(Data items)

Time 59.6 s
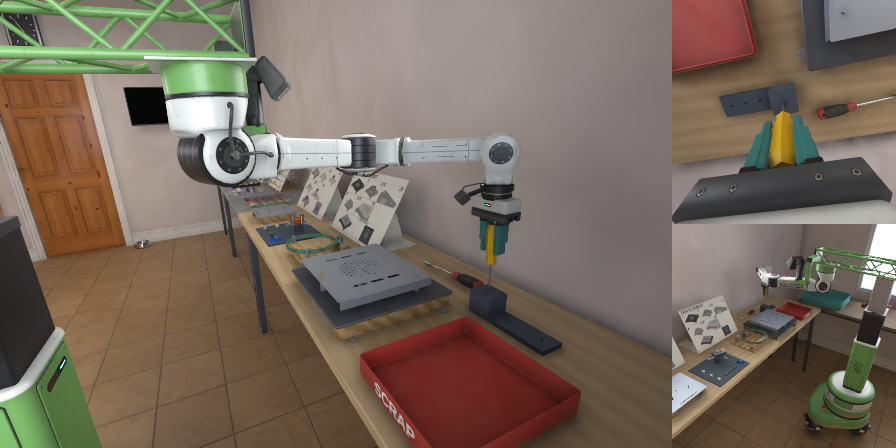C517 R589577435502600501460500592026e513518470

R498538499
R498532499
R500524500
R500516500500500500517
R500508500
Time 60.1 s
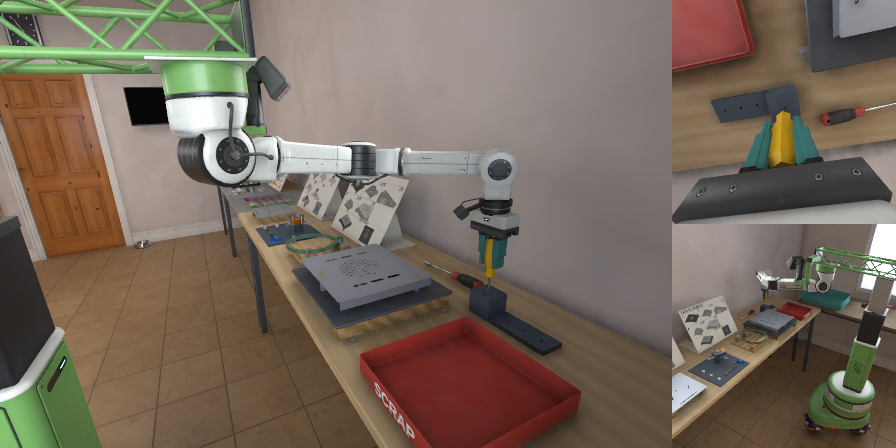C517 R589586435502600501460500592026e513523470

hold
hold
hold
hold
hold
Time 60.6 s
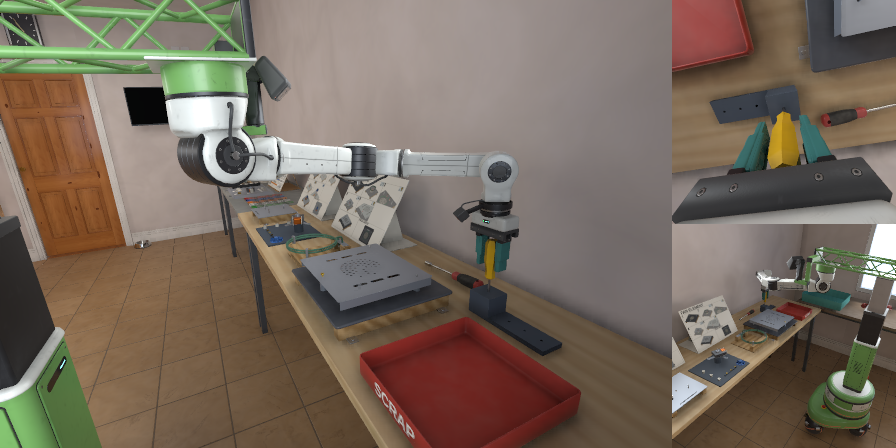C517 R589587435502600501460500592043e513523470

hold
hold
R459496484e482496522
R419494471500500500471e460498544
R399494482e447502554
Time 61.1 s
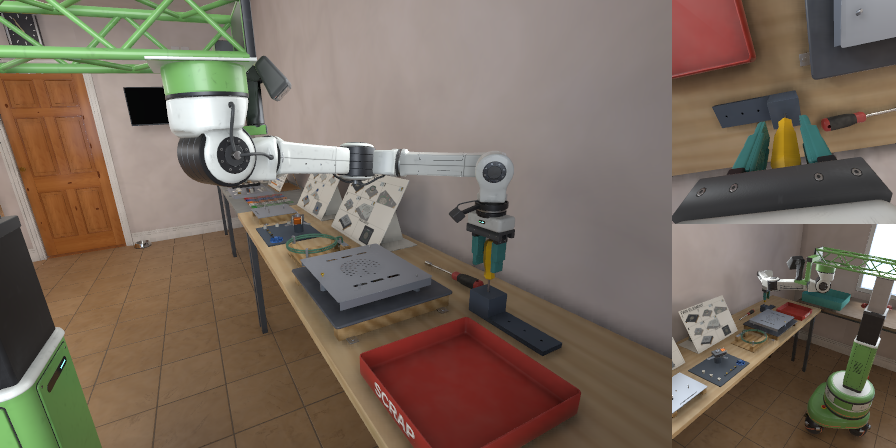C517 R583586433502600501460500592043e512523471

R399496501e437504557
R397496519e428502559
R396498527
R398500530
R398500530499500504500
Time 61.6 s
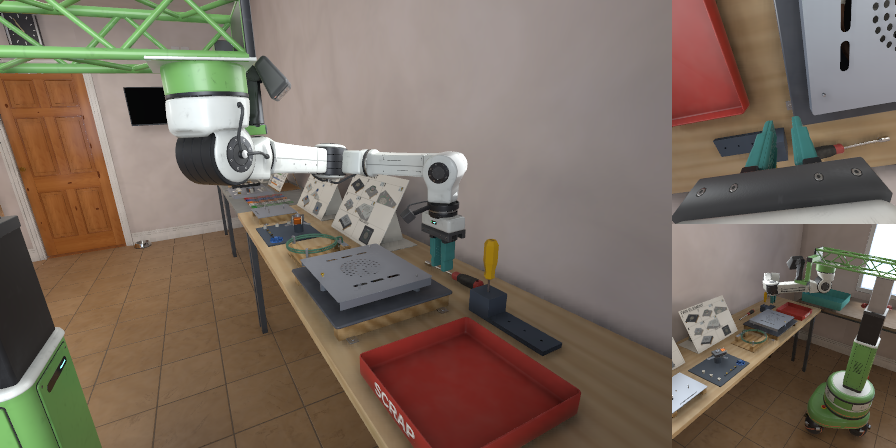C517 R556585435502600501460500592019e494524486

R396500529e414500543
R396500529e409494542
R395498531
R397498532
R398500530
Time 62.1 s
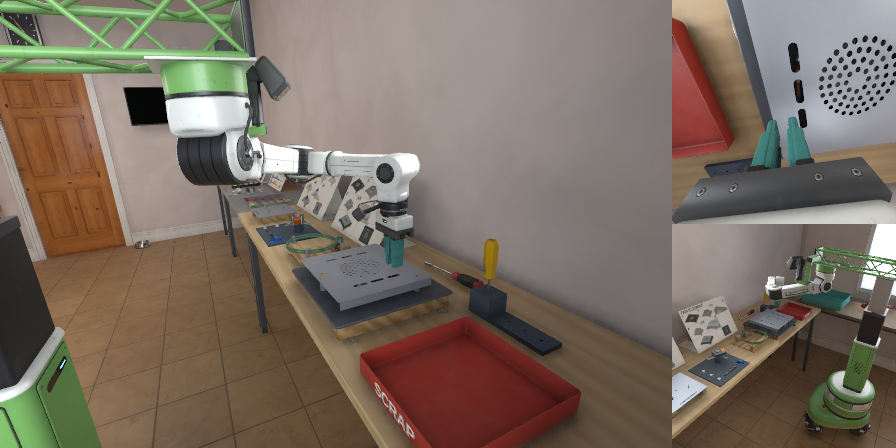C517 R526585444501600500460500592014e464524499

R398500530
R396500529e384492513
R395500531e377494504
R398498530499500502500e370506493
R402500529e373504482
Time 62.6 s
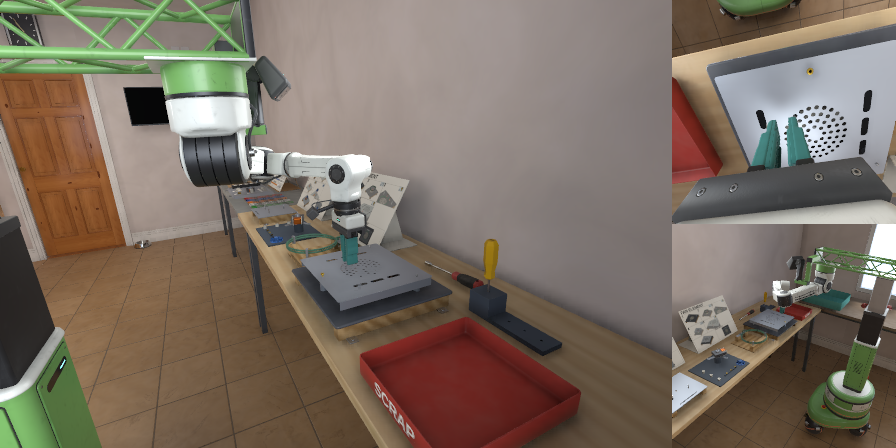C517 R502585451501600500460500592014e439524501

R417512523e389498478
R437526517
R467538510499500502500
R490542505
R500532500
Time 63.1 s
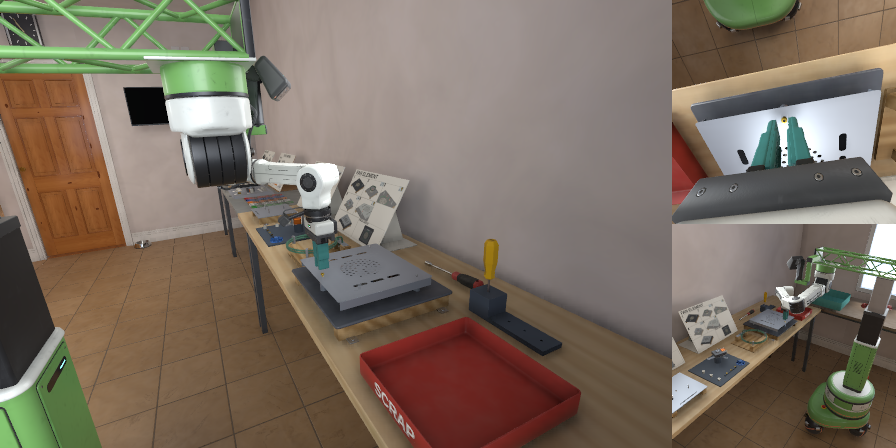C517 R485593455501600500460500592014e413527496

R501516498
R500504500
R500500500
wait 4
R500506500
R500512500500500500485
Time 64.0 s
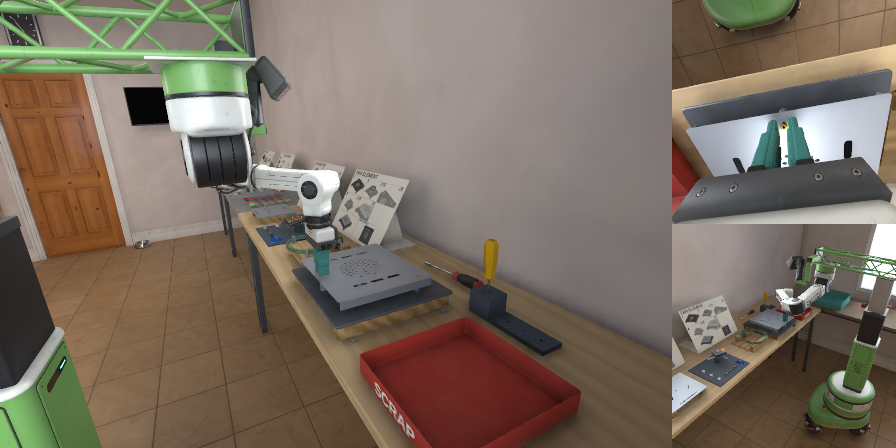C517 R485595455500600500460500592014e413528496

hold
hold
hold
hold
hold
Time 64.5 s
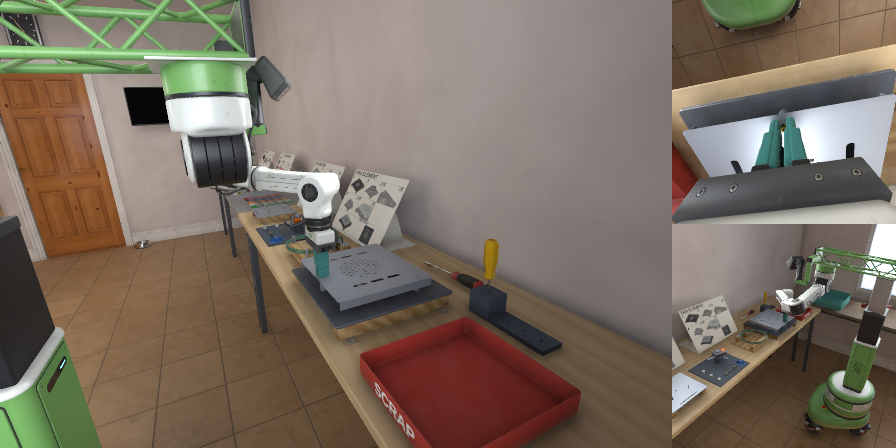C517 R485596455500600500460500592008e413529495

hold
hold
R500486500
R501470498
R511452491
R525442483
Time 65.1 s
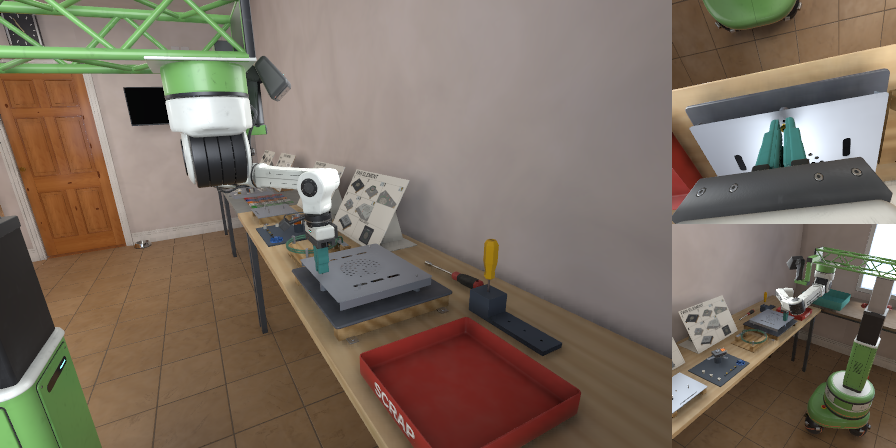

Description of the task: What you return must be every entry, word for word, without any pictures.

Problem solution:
Time 59.6 s
C517 R589577435502600501460500592026e513518470

R498538499
R498532499
R500524500
R500516500500500500517
R500508500
Time 60.1 s
C517 R589586435502600501460500592026e513523470

hold
hold
hold
hold
hold
Time 60.6 s
C517 R589587435502600501460500592043e513523470

hold
hold
R459496484e482496522
R419494471500500500471e460498544
R399494482e447502554
Time 61.1 s
C517 R583586433502600501460500592043e512523471

R399496501e437504557
R397496519e428502559
R396498527
R398500530
R398500530499500504500
Time 61.6 s
C517 R556585435502600501460500592019e494524486

R396500529e414500543
R396500529e409494542
R395498531
R397498532
R398500530
Time 62.1 s
C517 R526585444501600500460500592014e464524499

R398500530
R396500529e384492513
R395500531e377494504
R398498530499500502500e370506493
R402500529e373504482
Time 62.6 s
C517 R502585451501600500460500592014e439524501

R417512523e389498478
R437526517
R467538510499500502500
R490542505
R500532500
Time 63.1 s
C517 R485593455501600500460500592014e413527496

R501516498
R500504500
R500500500
wait 4
R500506500
R500512500500500500485
Time 64.0 s
C517 R485595455500600500460500592014e413528496

hold
hold
hold
hold
hold
Time 64.5 s
C517 R485596455500600500460500592008e413529495

hold
hold
R500486500
R501470498
R511452491
R525442483
Time 65.1 s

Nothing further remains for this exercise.